Re: A ? for all you old time linux users
I remember reading that most experienced linux users believe that
programs run best if you download the source code and compile the code
on your own machine. Is this true, do programs you compile on your own
machine run best? Or is it just a matter of knowing the program and your
computer a little better for having gone through the process of
Back when my machines didn't matter I did this mostly as an ego/geek
thing. IE: I'm geekier than thou since I compile everything myself!
However, now that I run production machines my values have changed
FWIW, I used to go straight to the source tarballs. With all the
interdependancies out there now this is truly a nightmare. The need to
do a security update on Apache would have a nasty trickle down effect on
many of the mods I used, and compiled in statically since it was
1/1000th of 1% "faster".
Uh. No, now I like "apt-get update" and "apt-get upgrade". Stable
branch only, thank you very much.
That said, I'm considering doing some benchmarks with OpenSSL. I keep
hearing that _maybe_ compiling OpenSSL for you specific platform will
have Big Performance Yeilds(tm). Though actually putting that idea into
production will have to wait until my systems are so loaded that might
make a difference.
The only component that *will* be hugely impacted is the kernel.
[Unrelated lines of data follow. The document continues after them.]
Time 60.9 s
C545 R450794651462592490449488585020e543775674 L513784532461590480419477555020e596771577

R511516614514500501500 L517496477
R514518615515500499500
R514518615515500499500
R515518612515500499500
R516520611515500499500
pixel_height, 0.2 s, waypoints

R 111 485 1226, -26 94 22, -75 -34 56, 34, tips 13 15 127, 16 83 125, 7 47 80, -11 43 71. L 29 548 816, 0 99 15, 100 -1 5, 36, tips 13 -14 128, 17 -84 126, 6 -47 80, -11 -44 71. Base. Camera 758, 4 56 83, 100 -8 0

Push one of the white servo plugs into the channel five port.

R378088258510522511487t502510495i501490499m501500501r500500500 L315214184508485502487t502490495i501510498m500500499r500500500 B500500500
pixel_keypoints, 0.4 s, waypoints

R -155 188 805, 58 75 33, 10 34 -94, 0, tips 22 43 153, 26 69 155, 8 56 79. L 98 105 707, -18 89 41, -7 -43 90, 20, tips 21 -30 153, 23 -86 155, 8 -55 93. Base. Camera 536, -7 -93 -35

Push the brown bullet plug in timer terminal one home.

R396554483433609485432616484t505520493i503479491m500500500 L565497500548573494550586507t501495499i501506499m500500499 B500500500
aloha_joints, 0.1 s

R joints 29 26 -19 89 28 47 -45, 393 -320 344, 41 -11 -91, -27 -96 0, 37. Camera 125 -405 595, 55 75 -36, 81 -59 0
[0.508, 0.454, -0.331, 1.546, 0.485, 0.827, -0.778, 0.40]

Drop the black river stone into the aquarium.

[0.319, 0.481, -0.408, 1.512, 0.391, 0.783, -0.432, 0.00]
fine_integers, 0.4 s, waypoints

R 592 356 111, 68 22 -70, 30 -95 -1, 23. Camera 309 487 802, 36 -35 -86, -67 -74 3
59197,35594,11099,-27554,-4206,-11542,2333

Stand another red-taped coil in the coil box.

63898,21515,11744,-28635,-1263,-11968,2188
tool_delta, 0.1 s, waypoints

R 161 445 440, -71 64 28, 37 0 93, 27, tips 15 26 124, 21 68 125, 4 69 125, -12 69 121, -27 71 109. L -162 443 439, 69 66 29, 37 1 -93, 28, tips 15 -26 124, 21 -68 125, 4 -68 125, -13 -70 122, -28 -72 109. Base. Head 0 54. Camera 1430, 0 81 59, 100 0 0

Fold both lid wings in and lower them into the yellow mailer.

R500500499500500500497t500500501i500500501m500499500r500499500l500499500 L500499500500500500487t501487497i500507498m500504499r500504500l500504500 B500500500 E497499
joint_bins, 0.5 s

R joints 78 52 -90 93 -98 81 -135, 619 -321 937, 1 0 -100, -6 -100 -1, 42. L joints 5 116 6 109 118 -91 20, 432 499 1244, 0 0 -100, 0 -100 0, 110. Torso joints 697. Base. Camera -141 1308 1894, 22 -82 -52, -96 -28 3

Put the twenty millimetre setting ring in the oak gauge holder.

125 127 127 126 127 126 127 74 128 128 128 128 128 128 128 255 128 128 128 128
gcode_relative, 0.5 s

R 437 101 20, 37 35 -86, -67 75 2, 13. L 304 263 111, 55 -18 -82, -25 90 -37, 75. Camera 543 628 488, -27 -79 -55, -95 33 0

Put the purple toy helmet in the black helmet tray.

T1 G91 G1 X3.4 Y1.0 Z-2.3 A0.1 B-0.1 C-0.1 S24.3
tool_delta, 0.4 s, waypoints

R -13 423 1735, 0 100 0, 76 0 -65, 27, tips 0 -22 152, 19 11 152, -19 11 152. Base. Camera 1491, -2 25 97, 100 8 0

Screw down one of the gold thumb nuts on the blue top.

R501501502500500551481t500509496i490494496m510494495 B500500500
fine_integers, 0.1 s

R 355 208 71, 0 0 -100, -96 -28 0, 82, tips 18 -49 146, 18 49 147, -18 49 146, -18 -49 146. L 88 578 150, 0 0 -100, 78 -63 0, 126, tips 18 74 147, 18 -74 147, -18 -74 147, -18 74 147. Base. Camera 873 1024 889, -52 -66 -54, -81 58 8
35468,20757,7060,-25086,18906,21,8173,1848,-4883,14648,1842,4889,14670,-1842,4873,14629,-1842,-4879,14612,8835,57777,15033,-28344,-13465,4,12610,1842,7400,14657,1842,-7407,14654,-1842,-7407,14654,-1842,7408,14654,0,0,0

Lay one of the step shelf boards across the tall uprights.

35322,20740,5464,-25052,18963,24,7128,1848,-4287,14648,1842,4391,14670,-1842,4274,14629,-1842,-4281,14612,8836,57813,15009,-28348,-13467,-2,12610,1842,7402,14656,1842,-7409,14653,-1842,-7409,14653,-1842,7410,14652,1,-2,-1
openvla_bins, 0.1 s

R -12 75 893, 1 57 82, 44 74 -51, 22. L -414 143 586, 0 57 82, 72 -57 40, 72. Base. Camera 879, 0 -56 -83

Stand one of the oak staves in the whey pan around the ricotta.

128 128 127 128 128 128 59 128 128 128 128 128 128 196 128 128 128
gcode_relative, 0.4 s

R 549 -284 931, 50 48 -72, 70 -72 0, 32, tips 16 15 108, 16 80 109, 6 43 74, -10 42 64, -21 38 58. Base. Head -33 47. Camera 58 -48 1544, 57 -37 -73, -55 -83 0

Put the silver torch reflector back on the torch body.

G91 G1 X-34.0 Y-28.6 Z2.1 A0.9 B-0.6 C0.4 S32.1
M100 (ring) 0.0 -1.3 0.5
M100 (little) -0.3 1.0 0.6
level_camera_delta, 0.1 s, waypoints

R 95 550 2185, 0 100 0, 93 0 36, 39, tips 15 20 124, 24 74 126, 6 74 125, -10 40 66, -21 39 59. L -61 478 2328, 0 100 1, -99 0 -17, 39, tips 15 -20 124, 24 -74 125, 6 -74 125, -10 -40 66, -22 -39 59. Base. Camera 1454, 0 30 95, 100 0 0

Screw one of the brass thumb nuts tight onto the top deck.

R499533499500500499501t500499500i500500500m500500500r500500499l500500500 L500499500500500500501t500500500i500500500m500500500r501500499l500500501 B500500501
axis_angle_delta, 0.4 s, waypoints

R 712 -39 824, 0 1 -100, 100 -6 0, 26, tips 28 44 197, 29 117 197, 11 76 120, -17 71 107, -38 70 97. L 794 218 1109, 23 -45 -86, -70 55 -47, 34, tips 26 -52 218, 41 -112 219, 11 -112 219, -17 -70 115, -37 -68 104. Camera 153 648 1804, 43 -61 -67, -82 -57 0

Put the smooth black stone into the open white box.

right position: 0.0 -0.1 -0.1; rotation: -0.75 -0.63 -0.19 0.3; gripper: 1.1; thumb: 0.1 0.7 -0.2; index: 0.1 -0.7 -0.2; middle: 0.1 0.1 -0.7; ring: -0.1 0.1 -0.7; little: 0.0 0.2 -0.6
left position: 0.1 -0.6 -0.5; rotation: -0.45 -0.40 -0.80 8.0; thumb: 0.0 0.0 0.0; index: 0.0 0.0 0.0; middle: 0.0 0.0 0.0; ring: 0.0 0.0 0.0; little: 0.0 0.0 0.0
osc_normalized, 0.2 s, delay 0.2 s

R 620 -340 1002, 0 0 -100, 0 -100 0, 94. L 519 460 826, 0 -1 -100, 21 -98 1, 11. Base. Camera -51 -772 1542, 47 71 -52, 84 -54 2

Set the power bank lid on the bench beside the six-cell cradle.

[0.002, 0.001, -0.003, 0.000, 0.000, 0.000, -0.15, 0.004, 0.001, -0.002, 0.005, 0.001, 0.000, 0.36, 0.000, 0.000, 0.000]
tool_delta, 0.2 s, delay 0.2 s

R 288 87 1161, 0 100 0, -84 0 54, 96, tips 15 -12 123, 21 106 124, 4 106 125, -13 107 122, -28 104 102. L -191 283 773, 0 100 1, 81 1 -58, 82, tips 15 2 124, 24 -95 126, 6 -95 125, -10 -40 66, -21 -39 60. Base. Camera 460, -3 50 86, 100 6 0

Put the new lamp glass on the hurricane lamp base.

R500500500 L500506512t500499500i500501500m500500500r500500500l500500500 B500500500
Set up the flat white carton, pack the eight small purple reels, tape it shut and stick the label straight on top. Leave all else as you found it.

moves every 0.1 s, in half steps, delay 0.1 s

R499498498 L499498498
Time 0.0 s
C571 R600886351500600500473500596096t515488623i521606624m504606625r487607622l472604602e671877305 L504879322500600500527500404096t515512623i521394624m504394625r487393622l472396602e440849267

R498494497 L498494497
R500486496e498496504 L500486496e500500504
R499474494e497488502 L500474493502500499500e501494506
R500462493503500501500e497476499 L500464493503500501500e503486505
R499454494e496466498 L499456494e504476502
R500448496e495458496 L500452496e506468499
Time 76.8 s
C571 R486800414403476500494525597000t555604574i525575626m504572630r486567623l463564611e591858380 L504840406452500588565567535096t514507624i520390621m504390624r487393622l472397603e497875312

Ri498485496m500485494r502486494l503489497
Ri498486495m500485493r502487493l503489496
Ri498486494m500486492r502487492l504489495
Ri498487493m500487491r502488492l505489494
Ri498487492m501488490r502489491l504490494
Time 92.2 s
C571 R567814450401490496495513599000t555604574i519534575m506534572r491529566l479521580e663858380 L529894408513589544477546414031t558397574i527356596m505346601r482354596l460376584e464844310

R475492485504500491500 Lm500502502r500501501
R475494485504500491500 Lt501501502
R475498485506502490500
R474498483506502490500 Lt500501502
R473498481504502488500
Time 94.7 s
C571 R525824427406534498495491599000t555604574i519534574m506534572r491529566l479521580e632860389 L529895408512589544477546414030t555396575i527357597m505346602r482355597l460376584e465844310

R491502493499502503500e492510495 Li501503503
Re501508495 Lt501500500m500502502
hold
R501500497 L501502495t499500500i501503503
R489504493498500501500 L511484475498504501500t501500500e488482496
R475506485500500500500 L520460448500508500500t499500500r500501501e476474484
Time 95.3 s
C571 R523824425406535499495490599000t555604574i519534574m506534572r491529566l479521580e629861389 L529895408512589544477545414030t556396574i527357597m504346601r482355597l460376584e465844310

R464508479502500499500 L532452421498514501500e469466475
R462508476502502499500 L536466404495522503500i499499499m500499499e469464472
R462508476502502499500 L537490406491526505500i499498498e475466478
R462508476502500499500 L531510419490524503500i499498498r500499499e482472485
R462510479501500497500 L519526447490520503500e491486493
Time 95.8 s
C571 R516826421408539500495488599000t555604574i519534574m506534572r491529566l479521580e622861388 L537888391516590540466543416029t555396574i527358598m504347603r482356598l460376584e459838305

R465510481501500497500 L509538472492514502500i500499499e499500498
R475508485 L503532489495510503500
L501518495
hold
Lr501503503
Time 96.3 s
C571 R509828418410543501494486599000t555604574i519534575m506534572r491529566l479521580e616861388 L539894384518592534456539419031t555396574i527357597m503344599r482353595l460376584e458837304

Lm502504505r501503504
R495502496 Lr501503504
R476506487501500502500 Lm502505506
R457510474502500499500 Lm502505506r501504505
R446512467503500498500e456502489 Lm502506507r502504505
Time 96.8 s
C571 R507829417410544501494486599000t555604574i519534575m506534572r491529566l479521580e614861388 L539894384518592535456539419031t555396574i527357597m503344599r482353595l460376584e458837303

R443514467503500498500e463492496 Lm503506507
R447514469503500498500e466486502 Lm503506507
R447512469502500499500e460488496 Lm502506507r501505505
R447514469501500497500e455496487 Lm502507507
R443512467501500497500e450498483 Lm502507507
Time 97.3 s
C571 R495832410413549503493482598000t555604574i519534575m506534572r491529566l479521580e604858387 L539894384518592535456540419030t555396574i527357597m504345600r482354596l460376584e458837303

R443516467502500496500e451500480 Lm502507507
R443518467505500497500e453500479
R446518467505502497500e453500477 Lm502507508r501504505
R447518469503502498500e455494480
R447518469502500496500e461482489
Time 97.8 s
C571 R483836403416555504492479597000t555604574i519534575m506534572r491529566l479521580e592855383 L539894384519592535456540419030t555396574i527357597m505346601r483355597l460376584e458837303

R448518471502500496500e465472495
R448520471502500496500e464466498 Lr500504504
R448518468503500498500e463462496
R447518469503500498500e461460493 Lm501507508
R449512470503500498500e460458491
However, the good Debian developers alread provide a nice assortment of
kernels for vitually every x86 compatible chip out there (and several
non-x86 archs as well).
So, after all that, I think compiling stuff yourself can be very
educational, and depending on what you're using your system for, perhaps
fun as well. But better? Well, I'm not so sure. The difference
between a 486/66 and a Pentium 100 was pretty huge. The difference
between an Pentium III 1Ghz and an Athlon XP 1800 is pretty small.